Font Awesome Icon Cleanup
The section headings in the resume theme include Font Awesome icon stacks:
<h2 class="section-title">
<span class="fa-stack fa-xs">
<i class="fas fa-circle fa-stack-2x"></i>
<i class="fas fa-user fa-stack-1x fa-inverse"></i>
</span>
Career Profile
</h2>
Pandoc converts these icon spans into LaTeX as { \emph{} \emph{} }, which renders as whitespace before the heading text — creating the appearance of indentation. Stripping the spans produces clean headings:
- '<span class="fa-stack[^"]*">.*?</span>'
Layout Flattening with Template CSS
While CSS display: none doesn’t work for hiding elements, Pandoc does respect some CSS for layout purposes when converting to DOCX. The resume theme uses CSS Grid with padding: 60px on the main content wrapper. Adding template CSS to flatten the layout helps produce cleaner output:
template:
css: >
.wrapper { display: block; padding: 0; margin: 0; }
.sidebar-wrapper { display: block; padding: 0; }
.main-wrapper { display: block; padding: 0; }
.section { margin-bottom: 10px; }
.section-title { font-size: 24px; font-weight: bold;
text-transform: uppercase; border-bottom: 2px solid #333;
padding-bottom: 4px; margin-bottom: 10px; }
Results
After all the cleanup, the output files dropped significantly:
| Metric | Before Cleanup | After Cleanup |
|---|---|---|
| PDF size | 1.2 MB | 273 KB |
| DOCX size | 659 KB | 79 KB |
| Build time | ~4 seconds | ~3.5 seconds |
The generated documents now contain:
- Name and tagline
- Email and phone number (only)
- Clean section headings without icon artifacts
- All resume content without sidebar noise
Both files are served from /resume/downloads/ and linked directly from the resume sidebar, staying current with every deploy.
What I’d Do Differently
Test against Jekyll 3.x from the start. The github-pages gem is one of the most common Jekyll deployment paths, and it pins to Jekyll 3.x. If your gemspec says jekyll >= 3.0, your CI matrix should include Jekyll 3.x.

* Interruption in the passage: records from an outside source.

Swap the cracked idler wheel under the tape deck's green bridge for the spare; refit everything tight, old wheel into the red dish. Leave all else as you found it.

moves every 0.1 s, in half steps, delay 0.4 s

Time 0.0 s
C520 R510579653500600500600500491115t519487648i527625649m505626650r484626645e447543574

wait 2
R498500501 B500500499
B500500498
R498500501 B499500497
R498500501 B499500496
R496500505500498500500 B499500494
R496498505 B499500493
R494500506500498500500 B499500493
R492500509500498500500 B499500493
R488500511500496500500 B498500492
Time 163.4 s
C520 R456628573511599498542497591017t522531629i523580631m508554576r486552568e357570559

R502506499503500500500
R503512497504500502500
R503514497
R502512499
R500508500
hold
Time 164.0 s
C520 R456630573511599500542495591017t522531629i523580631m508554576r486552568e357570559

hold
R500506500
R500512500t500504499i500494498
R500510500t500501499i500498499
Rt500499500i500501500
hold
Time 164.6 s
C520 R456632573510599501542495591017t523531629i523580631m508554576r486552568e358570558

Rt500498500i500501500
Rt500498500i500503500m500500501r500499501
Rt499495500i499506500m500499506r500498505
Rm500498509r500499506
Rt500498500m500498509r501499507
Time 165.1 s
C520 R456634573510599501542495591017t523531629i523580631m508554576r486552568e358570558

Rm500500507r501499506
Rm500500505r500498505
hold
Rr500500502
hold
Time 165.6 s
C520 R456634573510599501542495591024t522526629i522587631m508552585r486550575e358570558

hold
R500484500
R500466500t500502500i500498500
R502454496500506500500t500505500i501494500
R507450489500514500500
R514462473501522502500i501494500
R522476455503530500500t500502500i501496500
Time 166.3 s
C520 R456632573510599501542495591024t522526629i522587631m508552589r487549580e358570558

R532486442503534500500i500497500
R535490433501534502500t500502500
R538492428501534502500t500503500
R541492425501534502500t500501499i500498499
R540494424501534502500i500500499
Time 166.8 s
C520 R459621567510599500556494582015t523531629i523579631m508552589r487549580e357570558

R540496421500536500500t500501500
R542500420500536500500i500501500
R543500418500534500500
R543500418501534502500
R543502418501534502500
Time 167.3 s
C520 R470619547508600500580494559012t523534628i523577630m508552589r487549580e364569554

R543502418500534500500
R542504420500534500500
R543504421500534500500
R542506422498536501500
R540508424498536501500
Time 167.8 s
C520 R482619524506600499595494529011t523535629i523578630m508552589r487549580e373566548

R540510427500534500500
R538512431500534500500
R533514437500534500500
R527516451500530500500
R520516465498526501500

Deep-merge nested configuration hashes. Ruby’s Hash#merge is shallow. Any nested hash in your defaults will be completely replaced if the user provides a partial override. Either deep-merge or nil-guard every nested access.
Apply processing steps in the shared pipeline. If cleanup, transformation, or validation should apply to all output formats, don’t put it in a format-specific method. It’s easy to add a feature to PDF generation and forget that DOCX needs it too.
Don’t assume CSS works with Pandoc. Pandoc’s HTML parser reads structure, not rendered output. CSS display: none is invisible to it. If you need to remove content from Pandoc’s input, strip it from the HTML before conversion.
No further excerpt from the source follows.